The lender also said that its board had appointed Jonathan Symonds as its deputy group chairman. Symonds, who has been an independent director on the bank’s board since 2014, is the former chief financial officer of the pharmaceutical companies Novartis AG and AstraZeneca plc and a former Goldman Sachs partner.
Flint, who has spent his entire career at HSBC, replaced Stuart Gulliver, the bank’s long-time chief executive, who retired in February.
He is part of a reshaped leadership team that includes Mark Tucker, the former chief executive of the life insurer AIA Group. Tucker joined the bank last year as the first outsider to serve as its chairman.
Gulliver, who had been CEO since 2011, steered the bank through a difficult period of change following the financial crisis.

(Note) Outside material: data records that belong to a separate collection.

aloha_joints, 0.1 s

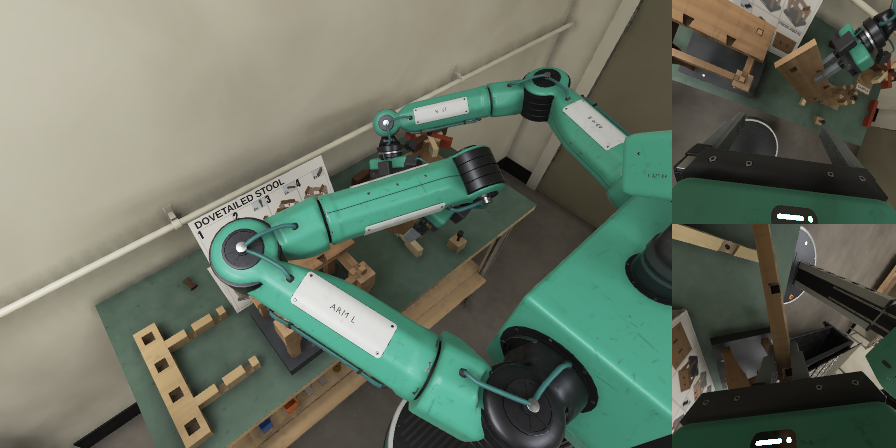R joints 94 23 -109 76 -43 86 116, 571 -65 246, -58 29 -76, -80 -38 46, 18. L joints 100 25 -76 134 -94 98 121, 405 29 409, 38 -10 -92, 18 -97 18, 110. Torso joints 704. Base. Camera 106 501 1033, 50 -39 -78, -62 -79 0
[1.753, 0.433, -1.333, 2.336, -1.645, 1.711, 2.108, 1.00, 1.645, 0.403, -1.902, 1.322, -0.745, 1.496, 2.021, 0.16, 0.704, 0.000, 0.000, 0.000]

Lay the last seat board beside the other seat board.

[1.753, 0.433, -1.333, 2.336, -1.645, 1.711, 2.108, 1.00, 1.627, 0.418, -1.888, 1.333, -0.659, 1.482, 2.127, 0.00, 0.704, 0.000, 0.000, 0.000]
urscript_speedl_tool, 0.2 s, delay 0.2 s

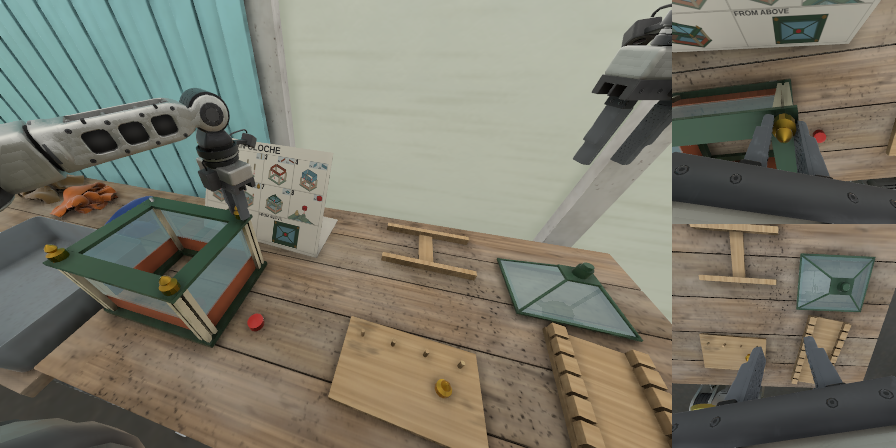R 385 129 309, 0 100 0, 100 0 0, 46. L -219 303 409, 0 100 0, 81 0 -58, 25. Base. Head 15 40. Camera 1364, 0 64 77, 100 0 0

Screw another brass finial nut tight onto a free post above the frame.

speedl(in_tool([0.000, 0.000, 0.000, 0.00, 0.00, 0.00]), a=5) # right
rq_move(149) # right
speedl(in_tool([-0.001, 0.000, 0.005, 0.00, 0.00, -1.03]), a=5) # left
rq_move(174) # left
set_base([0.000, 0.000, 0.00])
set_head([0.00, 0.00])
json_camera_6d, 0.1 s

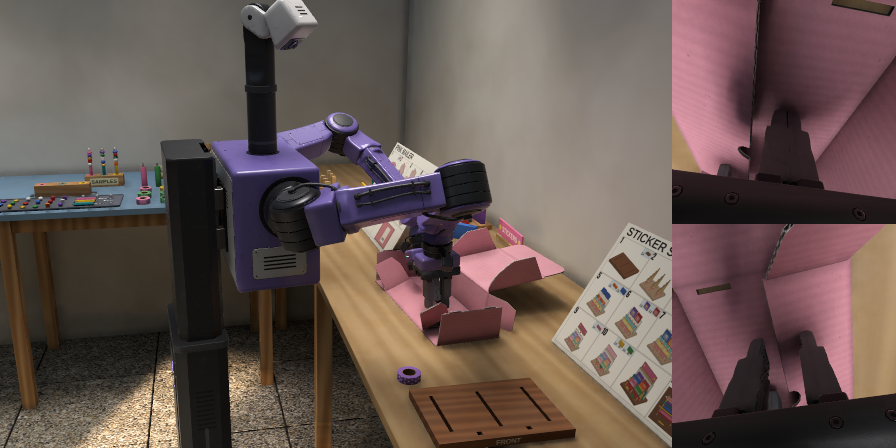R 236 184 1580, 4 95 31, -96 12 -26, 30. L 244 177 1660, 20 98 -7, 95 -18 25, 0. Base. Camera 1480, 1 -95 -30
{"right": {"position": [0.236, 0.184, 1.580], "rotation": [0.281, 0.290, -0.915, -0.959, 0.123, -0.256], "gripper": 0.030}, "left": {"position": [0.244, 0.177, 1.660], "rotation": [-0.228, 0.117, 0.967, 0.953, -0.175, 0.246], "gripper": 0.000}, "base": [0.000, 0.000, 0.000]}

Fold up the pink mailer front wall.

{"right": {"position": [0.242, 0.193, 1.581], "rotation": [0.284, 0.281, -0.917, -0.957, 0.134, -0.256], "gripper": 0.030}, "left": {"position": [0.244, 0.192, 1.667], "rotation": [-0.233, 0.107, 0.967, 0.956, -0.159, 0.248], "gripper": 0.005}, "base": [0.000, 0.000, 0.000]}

The lender sold several businesses, cut thousands of jobs and shrunk its global investment bank.
The bank, which was founded in Hong Kong in 1865, also toyed with moving its headquarters from London two years ago, but ultimately decided to keep its base in Britain.
Late last year, HSBC emerged from a deferred prosecution agreement with US authorities, in which it agreed to pay US$1.9 billion in 2012 to resolve accusations that it had facilitated transactions by Mexican drug lords and others facing US sanctions. The scandal damaged HSBC’s reputation and caused it to undergo an extensive overhaul of its financial-crime compliance.
Flint has been tasked with improving profitability at the reshaped bank, saying earlier this year that he wanted HSBC “to get back into growth mode.”
In June, Flint said that the bank would invest up to US$17 billion to expand its operations in Hong Kong, the Pearl River Delta in China and its wealth management business in Asia, as well as to improve its technology.